Nobel prizes are usually linked with groundbreaking research bettering mankind, but the awards have also honored some quite unhumanitarian inventions such as chemical weapons, dichloro-diphenyl-trichloroethane (DDT) and lobotomies.
Numerous Nobel prize controversies have erupted over the years: Authors who were overlooked, scientists who claimed their discovery came first, or Nobel Peace Prizes that divided public opinion. However, some of the science prizes appear in hindsight to be embarrassing choices by the committees.
When the 2013 Nobel Peace Prize went to the Organisation for the Prohibition of Chemical Weapons, it was perhaps a way of making up for the Nobel “war prize” it awarded to German chemist Fritz Haber in 1918.

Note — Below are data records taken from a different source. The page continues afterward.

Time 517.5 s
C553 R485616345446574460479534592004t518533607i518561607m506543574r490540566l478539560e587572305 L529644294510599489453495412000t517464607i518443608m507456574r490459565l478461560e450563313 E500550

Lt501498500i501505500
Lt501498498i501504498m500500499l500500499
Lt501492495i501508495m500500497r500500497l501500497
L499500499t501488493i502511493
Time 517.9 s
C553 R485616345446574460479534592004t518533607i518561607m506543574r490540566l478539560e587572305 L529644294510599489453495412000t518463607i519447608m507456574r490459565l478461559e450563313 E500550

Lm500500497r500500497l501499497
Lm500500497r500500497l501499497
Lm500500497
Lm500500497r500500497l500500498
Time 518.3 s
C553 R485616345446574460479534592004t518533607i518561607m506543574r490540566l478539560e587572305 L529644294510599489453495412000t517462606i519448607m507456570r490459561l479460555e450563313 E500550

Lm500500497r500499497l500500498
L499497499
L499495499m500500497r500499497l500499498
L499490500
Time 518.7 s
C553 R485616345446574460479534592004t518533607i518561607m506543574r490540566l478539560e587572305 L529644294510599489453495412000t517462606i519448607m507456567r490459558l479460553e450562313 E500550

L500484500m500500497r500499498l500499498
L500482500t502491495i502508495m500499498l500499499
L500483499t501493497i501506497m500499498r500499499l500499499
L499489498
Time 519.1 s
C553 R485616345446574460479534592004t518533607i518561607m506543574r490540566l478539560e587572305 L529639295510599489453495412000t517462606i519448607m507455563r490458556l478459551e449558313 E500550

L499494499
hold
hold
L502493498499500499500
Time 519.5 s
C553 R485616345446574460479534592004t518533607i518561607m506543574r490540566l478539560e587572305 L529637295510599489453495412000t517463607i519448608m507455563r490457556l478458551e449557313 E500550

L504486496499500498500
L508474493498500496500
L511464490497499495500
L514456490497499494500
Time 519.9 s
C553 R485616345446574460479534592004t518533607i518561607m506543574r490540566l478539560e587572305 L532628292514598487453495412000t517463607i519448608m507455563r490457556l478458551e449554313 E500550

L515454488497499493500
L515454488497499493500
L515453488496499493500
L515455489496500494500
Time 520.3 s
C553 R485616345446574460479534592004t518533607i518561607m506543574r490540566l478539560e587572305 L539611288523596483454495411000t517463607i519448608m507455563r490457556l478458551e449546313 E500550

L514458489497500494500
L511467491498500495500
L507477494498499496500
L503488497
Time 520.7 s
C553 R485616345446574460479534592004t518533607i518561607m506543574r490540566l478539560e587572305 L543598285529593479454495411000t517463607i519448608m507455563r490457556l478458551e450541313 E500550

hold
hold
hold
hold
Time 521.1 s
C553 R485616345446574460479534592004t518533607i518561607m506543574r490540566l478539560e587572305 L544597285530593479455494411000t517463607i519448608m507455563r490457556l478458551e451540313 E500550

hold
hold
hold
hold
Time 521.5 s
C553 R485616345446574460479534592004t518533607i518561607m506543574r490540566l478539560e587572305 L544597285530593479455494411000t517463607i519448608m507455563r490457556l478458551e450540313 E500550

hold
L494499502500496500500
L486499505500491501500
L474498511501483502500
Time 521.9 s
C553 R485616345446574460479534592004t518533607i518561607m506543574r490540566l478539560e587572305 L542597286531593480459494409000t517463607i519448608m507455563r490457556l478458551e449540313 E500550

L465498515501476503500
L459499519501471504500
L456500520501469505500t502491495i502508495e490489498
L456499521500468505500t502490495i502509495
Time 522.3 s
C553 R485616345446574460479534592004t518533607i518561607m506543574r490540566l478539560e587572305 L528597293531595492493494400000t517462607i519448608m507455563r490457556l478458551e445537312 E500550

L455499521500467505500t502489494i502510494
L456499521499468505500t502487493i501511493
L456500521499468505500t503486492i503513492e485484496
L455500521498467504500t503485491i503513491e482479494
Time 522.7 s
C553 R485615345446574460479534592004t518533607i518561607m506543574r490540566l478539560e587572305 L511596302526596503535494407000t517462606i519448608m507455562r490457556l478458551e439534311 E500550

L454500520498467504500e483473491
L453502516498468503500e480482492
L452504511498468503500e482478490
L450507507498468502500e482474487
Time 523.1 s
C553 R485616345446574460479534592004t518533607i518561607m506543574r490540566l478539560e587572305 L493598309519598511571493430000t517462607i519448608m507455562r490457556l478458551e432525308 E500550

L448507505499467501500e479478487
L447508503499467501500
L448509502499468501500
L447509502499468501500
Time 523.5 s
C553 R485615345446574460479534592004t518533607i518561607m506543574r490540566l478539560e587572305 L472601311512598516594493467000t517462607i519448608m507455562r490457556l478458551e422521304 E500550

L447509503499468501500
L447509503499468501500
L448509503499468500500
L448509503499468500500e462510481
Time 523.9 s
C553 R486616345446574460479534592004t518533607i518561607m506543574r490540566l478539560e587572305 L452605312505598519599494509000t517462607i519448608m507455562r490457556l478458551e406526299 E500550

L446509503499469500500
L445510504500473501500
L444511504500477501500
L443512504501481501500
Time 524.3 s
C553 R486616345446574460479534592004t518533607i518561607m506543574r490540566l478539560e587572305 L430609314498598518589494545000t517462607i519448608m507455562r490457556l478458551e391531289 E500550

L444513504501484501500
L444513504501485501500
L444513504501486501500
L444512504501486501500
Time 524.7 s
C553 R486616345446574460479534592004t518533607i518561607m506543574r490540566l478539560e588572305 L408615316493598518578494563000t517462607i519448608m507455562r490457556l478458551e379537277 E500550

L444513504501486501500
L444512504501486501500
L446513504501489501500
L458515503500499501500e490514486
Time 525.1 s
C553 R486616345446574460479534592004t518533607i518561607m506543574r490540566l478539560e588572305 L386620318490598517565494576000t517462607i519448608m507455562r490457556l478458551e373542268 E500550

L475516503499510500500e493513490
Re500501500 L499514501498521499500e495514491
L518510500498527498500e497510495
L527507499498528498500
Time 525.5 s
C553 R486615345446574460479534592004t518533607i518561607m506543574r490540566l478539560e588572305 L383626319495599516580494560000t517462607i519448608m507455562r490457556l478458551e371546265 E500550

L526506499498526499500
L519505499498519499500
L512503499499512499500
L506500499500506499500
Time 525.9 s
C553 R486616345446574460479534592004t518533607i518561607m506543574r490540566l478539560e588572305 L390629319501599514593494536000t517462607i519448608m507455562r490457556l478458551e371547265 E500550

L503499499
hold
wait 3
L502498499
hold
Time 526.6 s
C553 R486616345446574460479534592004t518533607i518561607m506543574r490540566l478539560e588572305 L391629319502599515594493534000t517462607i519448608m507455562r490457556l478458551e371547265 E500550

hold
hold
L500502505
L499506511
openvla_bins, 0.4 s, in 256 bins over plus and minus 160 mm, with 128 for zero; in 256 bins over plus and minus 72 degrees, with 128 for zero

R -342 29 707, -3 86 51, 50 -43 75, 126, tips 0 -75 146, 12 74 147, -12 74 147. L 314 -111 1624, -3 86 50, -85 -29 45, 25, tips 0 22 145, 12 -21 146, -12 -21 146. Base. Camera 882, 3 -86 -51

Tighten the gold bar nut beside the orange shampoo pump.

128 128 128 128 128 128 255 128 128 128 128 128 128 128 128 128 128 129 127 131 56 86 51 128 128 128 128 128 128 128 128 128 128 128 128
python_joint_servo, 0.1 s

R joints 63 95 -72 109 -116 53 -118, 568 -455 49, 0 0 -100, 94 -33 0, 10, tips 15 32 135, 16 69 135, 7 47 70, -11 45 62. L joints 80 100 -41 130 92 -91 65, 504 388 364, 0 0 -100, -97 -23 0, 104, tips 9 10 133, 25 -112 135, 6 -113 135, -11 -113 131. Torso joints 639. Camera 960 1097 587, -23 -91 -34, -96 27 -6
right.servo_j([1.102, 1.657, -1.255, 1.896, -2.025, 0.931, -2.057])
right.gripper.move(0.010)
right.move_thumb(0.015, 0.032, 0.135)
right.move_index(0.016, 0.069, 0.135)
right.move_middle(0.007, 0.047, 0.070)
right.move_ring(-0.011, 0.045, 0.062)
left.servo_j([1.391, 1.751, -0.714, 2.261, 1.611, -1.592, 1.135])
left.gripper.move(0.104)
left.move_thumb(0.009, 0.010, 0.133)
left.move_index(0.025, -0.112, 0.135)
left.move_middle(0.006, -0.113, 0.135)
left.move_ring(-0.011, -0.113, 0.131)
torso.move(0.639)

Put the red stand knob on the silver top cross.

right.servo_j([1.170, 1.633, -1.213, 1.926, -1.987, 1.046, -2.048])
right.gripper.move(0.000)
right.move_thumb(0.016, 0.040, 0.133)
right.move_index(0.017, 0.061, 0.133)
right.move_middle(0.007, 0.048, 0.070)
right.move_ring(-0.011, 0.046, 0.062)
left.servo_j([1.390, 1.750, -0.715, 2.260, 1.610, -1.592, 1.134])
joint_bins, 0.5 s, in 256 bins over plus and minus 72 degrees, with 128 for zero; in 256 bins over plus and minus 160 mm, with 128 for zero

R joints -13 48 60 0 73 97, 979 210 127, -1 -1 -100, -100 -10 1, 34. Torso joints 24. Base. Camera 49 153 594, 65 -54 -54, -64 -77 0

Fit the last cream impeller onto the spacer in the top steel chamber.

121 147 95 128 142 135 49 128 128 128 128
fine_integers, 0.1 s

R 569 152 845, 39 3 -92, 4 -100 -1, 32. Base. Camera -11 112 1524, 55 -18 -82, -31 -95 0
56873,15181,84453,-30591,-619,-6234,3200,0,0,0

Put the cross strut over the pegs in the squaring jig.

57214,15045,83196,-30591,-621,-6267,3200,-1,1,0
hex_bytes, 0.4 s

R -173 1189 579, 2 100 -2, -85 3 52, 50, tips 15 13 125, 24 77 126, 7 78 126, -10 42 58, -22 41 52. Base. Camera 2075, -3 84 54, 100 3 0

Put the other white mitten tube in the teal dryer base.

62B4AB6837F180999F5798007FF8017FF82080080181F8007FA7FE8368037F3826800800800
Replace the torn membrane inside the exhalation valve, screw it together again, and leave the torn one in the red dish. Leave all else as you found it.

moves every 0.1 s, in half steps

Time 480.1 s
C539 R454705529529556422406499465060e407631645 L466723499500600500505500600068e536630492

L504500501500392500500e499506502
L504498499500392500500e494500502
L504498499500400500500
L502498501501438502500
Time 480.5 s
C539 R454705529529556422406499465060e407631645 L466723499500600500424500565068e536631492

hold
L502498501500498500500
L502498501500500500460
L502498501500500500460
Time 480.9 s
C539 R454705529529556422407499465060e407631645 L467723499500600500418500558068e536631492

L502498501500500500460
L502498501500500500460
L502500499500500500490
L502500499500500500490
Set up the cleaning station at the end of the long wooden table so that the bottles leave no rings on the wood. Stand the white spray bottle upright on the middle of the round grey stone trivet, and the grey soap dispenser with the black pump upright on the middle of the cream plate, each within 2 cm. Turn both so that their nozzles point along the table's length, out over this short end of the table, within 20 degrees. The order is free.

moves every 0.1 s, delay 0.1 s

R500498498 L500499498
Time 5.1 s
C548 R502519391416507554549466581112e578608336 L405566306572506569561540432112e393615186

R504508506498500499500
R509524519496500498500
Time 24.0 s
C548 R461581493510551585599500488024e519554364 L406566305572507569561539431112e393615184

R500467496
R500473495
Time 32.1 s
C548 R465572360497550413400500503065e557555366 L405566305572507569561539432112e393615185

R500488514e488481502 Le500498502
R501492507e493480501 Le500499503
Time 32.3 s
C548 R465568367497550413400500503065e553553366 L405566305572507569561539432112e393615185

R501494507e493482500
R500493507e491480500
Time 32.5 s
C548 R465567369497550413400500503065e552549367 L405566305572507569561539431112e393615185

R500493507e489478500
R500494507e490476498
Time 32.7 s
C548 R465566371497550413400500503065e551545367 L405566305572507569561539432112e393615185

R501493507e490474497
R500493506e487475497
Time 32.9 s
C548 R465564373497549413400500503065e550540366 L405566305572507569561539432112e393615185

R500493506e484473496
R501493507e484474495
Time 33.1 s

Haber was honored with the Nobel Prize in Chemistry for his work on the synthesis of ammonia, which was crucial for developing fertilizers for food production.
However, Haber, known as the “father of chemical warfare,” also developed poisonous gases used in trench warfare in World War I at the Battle of Ypres, which he supervised himself.
Following Germany’s defeat in that war, “he didn’t expect to win a prize. He was more afraid of a court martial,” Swedish chemist Inger Ingmanson, who wrote a book about Haber’s prize, told reporters. “Some saw it as a Germanophile prize. There were people who had wanted Sweden to join the war alongside Germany.”
The prize remains one of the most contested Nobels ever awarded — the jury had to be aware of Haber’s role in, and the effects of, chlorine gas being used in the trenches. However, he had also brought the world revolutionary fertilizers.
The 1918 controversy might have encouraged the Stockholm jury to think carefully about the laureates they choose after a conflict.
However, in November 1945, just three months after atomic bombs were dropped on Hiroshima and Nagasaki, the Nobel Prize in Chemistry honored the discovery of nuclear fission.
The laureate was another German, Otto Hahn, whose 1938 discovery was crucial to the development of atomic bombs.
The Royal Swedish Academy of Sciences’ choice is bewildering, especially given its apparent urgency right after the damages just wreaked by the bombs.
Portuguese neurologist Egas Moniz won the 1949 Nobel Prize in Medicine “for his discovery of the therapeutic value of leucotomy in certain psychoses.”
Today the brain surgery procedure is known as a lobotomy and is only used in rare circumstances. The Nobel Foundation’s Web site notes soberly that the surgery was “controversial.”
In addition, there are the laureates blasted by environmentalists.
One year before Moniz, the medicine prize jury honored Swiss scientist Paul Mueller for his discovery that DDT could be used to kill insects that spread malaria.
DDT was later banned worldwide, after it was discovered to pose a threat to humans and wildlife.